The Global Arrays (GA) toolkit provides a shared memory style programming environment in the context of distributed array data structures (called “global arrays”). From the user perspective, a global array can be used as if it was stored in shared memory. All details of the data distribution, addressing, and data access are encapsulated in the global array objects. Information about the actual data distribution and locality can be easily obtained and taken advantage of whenever data locality is important. The primary target architectures for which GA was developed are massively-parallel distributed-memory and scalable shared-memory systems.
GA divides logically shared data structures into “local” and “remote” portions. It recognizes variable data transfer costs required to access the data depending on the proximity attributes. A local portion of the shared memory is assumed to be faster to access and the remainder (remote portion) is considered slower to access. These differences do not hinder the ease-of-use since the library provides uniform access mechanisms for all the shared data regardless where the referenced data is located. In addition, any processes can access a local portion of the shared data directly/in-place like any other data in process local memory. Access to other portions of the shared data must be done through the GA library calls.
GA was designed to complement rather than substitute the message-passing model, and it allows the user to combine shared-memory and message-passing styles of programming in the same program. GA inherits an execution environment from a message-passing library (w.r.t. processes, file descriptors etc.) that started the parallel program.
GA is implemented as a library with C and Fortran-77 bindings, and there have been also a Python and C++ interfaces (included starting with the release 3.2) developed. Therefore, explicit library calls are required to use the GA model in a parallel C/Fortran program.
A disk extension of the Global Array library is supported by its companion library called Disk Resident Arrays (DRA). DRA maintains array objects in secondary storage and allows transfer of data to/from global arrays.

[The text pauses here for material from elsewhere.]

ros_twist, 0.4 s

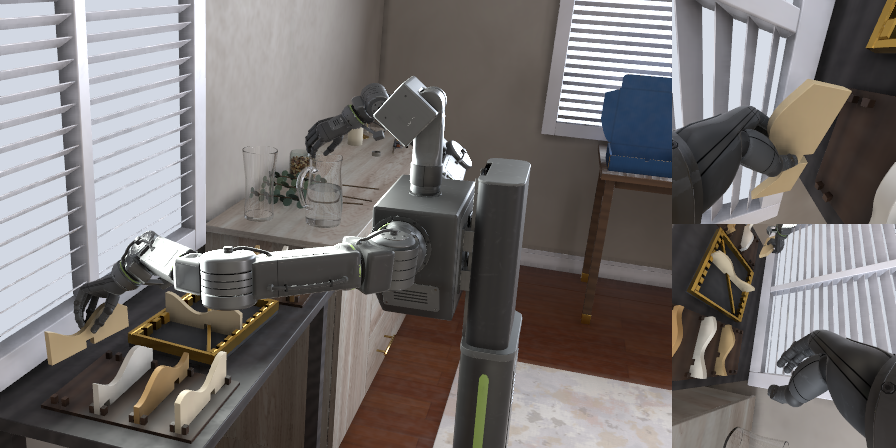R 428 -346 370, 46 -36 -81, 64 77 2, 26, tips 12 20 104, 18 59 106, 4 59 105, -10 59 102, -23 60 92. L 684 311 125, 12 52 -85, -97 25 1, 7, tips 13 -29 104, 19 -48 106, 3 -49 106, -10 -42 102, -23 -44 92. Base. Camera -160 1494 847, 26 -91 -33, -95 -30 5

The basic shared memory operations supported include get, put, scatter and gather. They are complemented by atomic read-and-increment, accumulate (reduction operation that combines data in local memory with data in the shared memory location), and lock operations. However, these operations can only be used to access data in global arrays rather than arbitrary memory locations. At least one global array has to be created before data transfer operations can be used. These GA operations are truly one-sided/unilateral and will complete regardless of actions taken by the remote process(es) that own(s) the referenced data. In particular, GA does not offer or rely on a polling operation or require inserting any other GA library calls to assure communication progress on the remote side.
A programmer in the GA program has a full control over the distribution of global arrays. Both regular and irregular distributions are supported, see Section 3 for details.
The GA data transfer operations use an array index-based interface rather than addresses of the shared data. Unlike other systems based on global address space that support remote memory (put/get) operations, GA does not require the user to specify the target process/es where the referenced shared data resides – it simply provides a global view of the data structures. The higher level array oriented API (application programming interface) makes GA easier to use, at the same time without compromising data locality control. The library internally performs global array index-to-address translation and then transfers data between appropriate processes. If necessary, the programmer is always able to inquire:
- where an an element or array section is located, and
- which process or processes own data in the specified array section.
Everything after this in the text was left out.